The files of interest are below the Channels folder:

|-- laravel-websockets
|   |-- src
|   |   |-- WebSockets
|   |   |   |-- Channels
|   |   |   |   |-- ChannelManagers
|   |   |   |   |-- ArrayChannelManager.php
|   |   |   |-- Channel.php
|   |   |   |-- ChannelManager.php
|   |   |   |-- PresenceChannel.php
|   |   |   |-- PrivateChannel.php

In the Channel.php, PresenceChannel.php and PrivateChannel.php all pusher server relevant events are handled. Like, subscribing and sending messages. The class ArrayChannelManager controls what class is used for PrivateChannel, PresenceChannel, and Channel.

Laravel-websockets gives you the possibility to use your own channel manager for your project, specified in /config/websockets.php -> 'channel_manager'.

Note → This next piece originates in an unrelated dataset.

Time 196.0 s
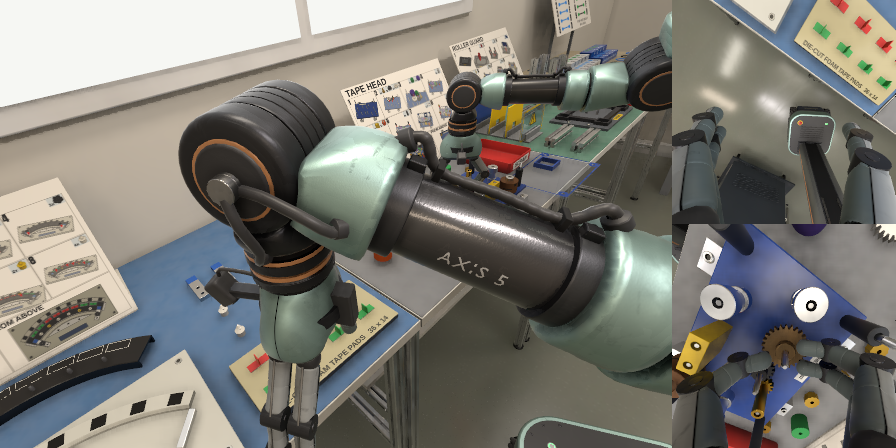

To add Laravel events to pusher server events I overloaded ArrayChannelManager and PrivateChannel (you can overload the others Channels too if needed) and added Laravels queued events. In /config/websockets.php I used my overloaded class as channel_manager.

/config/websockets.php:

'channel_manager' => \App\Lib\Overwrite\LaravelWebsockets\ArrayChannelManager::class,

My overloaded ArrayChannelManager:

<?php

namespace App\Lib\Overwrite\LaravelWebsockets;

use BeyondCode\LaravelWebSockets\WebSockets\Channels\Channel;
use BeyondCode\LaravelWebSockets\WebSockets\Channels\ChannelManager;
use BeyondCode\LaravelWebSockets\WebSockets\Channels\ChannelManagers\ArrayChannelManager as ArrayChannelManagerBase;
use BeyondCode\LaravelWebSockets\WebSockets\Channels\PresenceChannel;
use App\Lib\Overwrite\LaravelWebsockets\PrivateChannel;
use Illuminate\Support\Arr;
use Illuminate\Support\Str;
use Ratchet\ConnectionInterface;

class ArrayChannelManager extends ArrayChannelManagerBase
{

    protected function determineChannelClass(string $channelName): string
    {
        if (Str::startsWith($channelName, 'private-')) {
            return PrivateChannel::class;
        }

        if (Str::startsWith($channelName, 'presence-')) {
            return PresenceChannel::class;
        }

        return Channel::class;
    }
    
    
};

In my overloaded PrivateChannel file I hook a MyPusherLaravelEvent to the pusher subscribe event:

<?php

namespace App\Lib\Overwrite\LaravelWebsockets;

use BeyondCode\LaravelWebSockets\WebSockets\Channels\PrivateChannel as PrivateChannelBase;
use Ratchet\ConnectionInterface;
use stdClass;

class PrivateChannel extends PrivateChannelBase
{
    public function subscribe(ConnectionInterface $connection, stdClass $payload)
    {
        parent::subscribe($connection, $payload);
        \App\Events\MyPusherLaravelEvent::dispatch($this->channelName);
    }
}

Its important to use Laravels queued events to separate the event handling from the pusher server. https://laravel.com/docs/8.x/events#queued-event-listeners

You can also hook your events to the Channel::broadcast... functions and then parse the content to react on certain client commands with your server.

Overload the functions in a generic way, so the vendor code can be updated without you breaking it with your overloads.